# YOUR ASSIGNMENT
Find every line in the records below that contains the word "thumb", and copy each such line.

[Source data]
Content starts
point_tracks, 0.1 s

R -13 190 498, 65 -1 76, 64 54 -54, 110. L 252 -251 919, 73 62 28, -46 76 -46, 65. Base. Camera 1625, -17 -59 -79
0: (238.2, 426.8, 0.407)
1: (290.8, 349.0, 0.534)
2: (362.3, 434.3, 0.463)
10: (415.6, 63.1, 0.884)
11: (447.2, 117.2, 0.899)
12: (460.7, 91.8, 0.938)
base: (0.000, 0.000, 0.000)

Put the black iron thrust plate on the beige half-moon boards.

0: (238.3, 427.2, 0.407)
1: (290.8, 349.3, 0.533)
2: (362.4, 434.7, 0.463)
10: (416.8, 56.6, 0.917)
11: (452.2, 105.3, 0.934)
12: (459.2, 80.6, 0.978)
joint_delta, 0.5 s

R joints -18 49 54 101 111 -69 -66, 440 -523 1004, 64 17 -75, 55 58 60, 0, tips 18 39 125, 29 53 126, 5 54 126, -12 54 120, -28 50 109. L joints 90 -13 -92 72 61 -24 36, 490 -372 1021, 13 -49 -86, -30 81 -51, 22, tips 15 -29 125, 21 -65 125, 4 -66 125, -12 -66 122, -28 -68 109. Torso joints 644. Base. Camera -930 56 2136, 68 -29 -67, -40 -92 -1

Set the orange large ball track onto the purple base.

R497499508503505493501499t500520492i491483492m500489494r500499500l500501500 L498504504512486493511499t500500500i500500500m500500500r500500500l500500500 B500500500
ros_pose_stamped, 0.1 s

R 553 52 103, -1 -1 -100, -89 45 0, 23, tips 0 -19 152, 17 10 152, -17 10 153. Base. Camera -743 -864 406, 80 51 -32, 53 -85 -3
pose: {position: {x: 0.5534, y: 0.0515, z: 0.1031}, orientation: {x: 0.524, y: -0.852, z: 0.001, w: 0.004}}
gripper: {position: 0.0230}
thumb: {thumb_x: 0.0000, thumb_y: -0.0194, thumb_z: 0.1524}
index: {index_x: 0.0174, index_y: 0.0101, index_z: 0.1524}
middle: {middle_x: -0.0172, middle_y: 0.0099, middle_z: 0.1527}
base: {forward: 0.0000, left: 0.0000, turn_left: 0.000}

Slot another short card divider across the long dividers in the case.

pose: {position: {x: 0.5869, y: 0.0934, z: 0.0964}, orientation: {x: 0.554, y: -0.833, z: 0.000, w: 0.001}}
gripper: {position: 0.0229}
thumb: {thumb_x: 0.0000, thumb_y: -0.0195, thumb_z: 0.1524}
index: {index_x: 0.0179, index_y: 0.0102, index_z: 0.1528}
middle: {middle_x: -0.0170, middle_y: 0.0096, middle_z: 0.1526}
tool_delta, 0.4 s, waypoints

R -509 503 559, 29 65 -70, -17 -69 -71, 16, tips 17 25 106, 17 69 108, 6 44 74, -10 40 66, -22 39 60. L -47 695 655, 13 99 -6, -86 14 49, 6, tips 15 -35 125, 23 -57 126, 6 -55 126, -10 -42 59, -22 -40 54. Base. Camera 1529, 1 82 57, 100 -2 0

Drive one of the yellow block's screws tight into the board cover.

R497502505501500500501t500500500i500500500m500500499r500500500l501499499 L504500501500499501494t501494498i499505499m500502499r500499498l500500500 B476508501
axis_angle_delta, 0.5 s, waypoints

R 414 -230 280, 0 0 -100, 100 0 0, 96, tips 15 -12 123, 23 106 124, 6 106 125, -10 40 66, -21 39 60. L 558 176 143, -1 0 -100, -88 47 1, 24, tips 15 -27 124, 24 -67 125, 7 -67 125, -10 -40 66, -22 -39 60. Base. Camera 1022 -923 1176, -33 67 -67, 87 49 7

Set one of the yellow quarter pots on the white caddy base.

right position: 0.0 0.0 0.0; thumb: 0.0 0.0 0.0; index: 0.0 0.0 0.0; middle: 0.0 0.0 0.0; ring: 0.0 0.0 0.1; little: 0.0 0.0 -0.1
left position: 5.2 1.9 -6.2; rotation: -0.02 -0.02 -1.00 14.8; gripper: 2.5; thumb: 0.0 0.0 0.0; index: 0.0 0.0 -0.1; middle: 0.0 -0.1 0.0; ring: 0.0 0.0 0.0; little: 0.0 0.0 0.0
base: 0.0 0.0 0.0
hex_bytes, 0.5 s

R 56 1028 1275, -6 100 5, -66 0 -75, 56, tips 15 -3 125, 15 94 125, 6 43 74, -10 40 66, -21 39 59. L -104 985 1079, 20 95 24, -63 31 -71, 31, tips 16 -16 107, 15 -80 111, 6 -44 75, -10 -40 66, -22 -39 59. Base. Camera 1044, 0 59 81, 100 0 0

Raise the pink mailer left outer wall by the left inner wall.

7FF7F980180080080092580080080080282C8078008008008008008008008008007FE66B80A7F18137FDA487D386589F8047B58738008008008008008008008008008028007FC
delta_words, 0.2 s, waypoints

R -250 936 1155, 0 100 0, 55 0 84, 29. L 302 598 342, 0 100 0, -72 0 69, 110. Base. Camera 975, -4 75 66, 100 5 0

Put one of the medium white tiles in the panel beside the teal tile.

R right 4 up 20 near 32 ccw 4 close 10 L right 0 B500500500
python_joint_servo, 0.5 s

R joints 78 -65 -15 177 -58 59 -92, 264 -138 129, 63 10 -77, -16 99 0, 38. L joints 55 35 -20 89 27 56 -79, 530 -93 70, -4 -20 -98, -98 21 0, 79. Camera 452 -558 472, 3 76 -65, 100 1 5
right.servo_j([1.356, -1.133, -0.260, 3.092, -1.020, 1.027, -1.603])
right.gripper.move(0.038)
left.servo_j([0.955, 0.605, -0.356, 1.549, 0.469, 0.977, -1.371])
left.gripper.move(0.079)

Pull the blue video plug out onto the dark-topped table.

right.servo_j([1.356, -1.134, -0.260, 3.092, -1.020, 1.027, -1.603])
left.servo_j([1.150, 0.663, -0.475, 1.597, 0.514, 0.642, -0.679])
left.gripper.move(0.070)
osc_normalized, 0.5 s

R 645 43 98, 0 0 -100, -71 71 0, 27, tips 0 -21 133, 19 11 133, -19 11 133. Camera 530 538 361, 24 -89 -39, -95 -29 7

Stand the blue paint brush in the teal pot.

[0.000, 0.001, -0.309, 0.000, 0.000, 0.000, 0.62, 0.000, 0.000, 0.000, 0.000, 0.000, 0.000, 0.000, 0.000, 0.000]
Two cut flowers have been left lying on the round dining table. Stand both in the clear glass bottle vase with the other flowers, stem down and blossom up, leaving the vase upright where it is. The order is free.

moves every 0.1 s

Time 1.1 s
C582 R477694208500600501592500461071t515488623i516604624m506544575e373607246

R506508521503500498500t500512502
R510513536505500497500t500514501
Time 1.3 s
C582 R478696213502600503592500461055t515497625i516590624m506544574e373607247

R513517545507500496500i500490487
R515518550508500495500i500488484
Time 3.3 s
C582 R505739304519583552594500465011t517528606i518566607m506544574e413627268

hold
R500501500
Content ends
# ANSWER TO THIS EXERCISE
thumb: {thumb_x: 0.0000, thumb_y: -0.0194, thumb_z: 0.1524}
thumb: {thumb_x: 0.0000, thumb_y: -0.0195, thumb_z: 0.1524}
right position: 0.0 0.0 0.0; thumb: 0.0 0.0 0.0; index: 0.0 0.0 0.0; middle: 0.0 0.0 0.0; ring: 0.0 0.0 0.1; little: 0.0 0.0 -0.1
left position: 5.2 1.9 -6.2; rotation: -0.02 -0.02 -1.00 14.8; gripper: 2.5; thumb: 0.0 0.0 0.0; index: 0.0 0.0 -0.1; middle: 0.0 -0.1 0.0; ring: 0.0 0.0 0.0; little: 0.0 0.0 0.0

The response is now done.